On évoquera les forces et les faiblesses de l’Europe face au domaine.

Plus généralement, on abordera auss ila nécessité constante d’un renforcementde l’interdisciplinarité (pluridisciplinarité) en matière de recherche, imposant une traduction forte dans l’enseignement.


Intervention du Professeur Pierre RABISCHONG

L'intelligence

L’intelligence fait partie de la fonction nerveuse de communication qui est le lien information/action. Elle est la capacité de résoudre des problèmes conceptuels ou pratiques en exprimant une solution, soit par le langage écrit ou parlé, soit par des mimiques, soit par des comportements.

Si sa définition n’est pas univoque, son absence est cependant facilement perceptible.Cette fonction est directement liée à l’organisation de système nerveux qui, par ses possibilités de stockage mnésique à partir d’entrées sensorielles et son vaste réseau associatif cérébral, permet des supputations mentales dont la complexité est précisément liée au degré d’intelligence du sujet.
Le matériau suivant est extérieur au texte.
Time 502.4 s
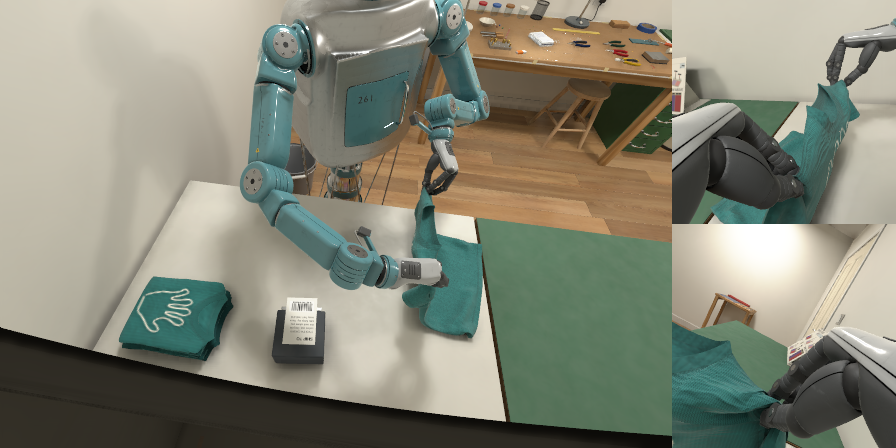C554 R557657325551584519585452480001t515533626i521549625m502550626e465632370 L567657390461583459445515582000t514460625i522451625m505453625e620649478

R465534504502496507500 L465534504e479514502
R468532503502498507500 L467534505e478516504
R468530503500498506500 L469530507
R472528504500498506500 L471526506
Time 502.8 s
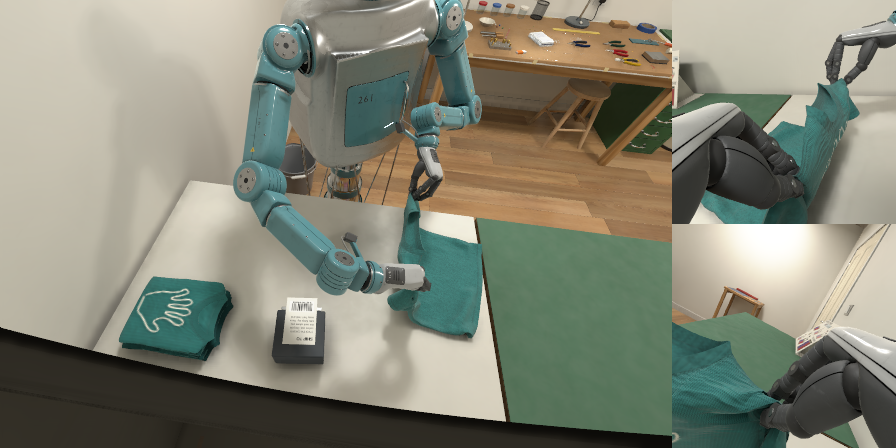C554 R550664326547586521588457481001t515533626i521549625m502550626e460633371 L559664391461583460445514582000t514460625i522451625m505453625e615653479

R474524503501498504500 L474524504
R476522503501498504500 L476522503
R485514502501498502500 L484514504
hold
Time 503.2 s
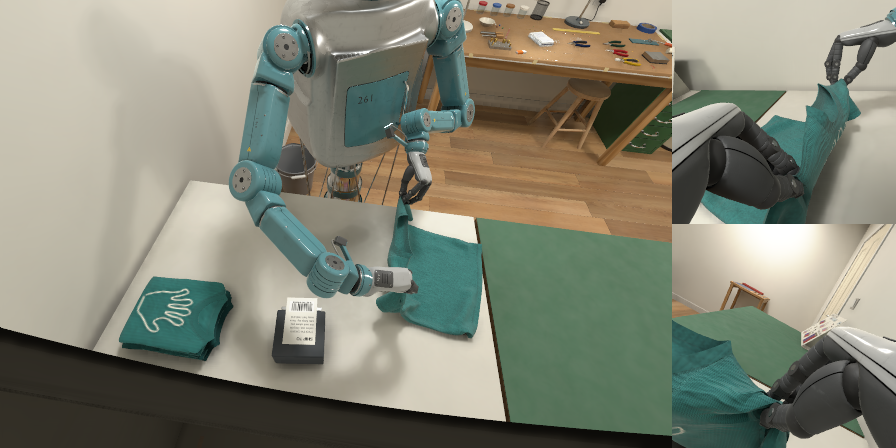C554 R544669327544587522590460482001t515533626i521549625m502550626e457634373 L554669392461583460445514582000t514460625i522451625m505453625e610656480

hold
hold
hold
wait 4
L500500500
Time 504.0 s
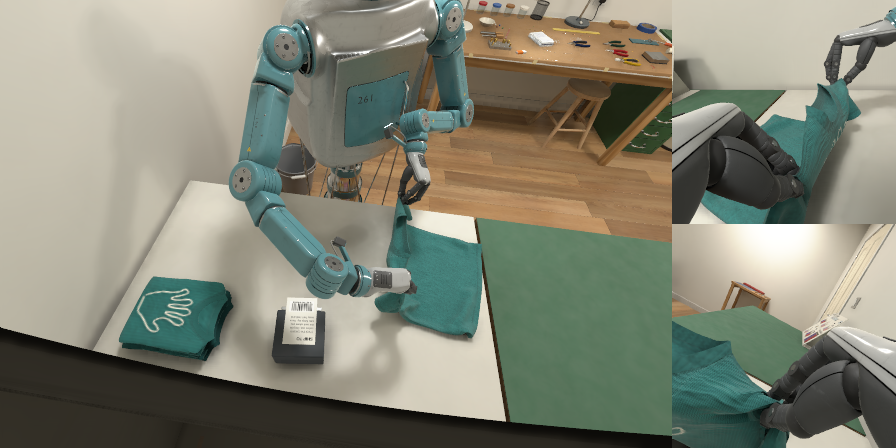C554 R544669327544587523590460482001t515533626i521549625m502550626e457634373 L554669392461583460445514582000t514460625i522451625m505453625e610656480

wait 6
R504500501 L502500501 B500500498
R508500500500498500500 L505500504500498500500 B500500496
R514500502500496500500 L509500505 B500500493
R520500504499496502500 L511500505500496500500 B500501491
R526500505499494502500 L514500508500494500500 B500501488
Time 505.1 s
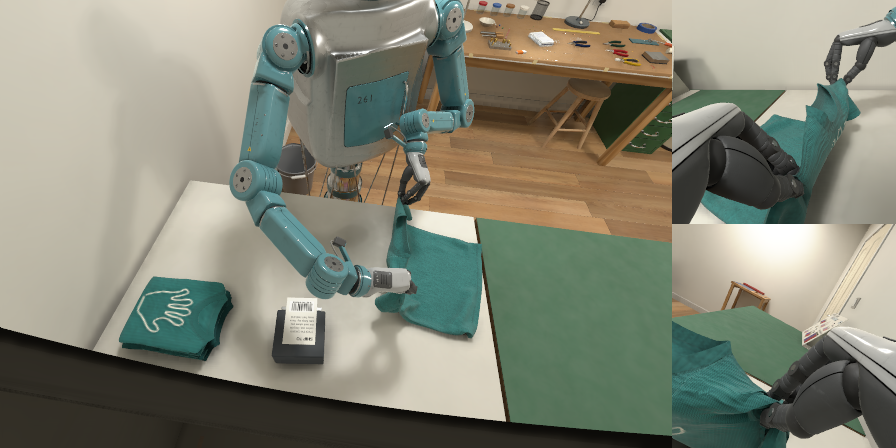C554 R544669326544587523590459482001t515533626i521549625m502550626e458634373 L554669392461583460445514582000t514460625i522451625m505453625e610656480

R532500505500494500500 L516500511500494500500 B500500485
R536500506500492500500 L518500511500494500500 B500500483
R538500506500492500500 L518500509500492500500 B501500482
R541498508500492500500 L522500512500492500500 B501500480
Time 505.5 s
Elle peut être « mimée » dans des systèmes artificiels comme neuroprothèses dites intelligentes qui sont capables d’adapter leur réponse en fonction des caractéristiques de l’environnement biologique détectées par des capteurs appropriés. Nous avons, dans ce domaine en Europe, une certaine avance et il est hautement souhaitable de la maintenir.

Pour ce faire, nous avons suggéré de créer en Europe un Fonds Social d’Aide pour la Haute Technologie pour les Patients. Ce fond serait alimenté par du sponsoring public et privé européen. Il serait susceptible d’acquérir, pour les hôpitaux et les patients au budget limité, des aides techniques de haut niveau produites par une industrie biomédicale européenne, ainsi encouragée.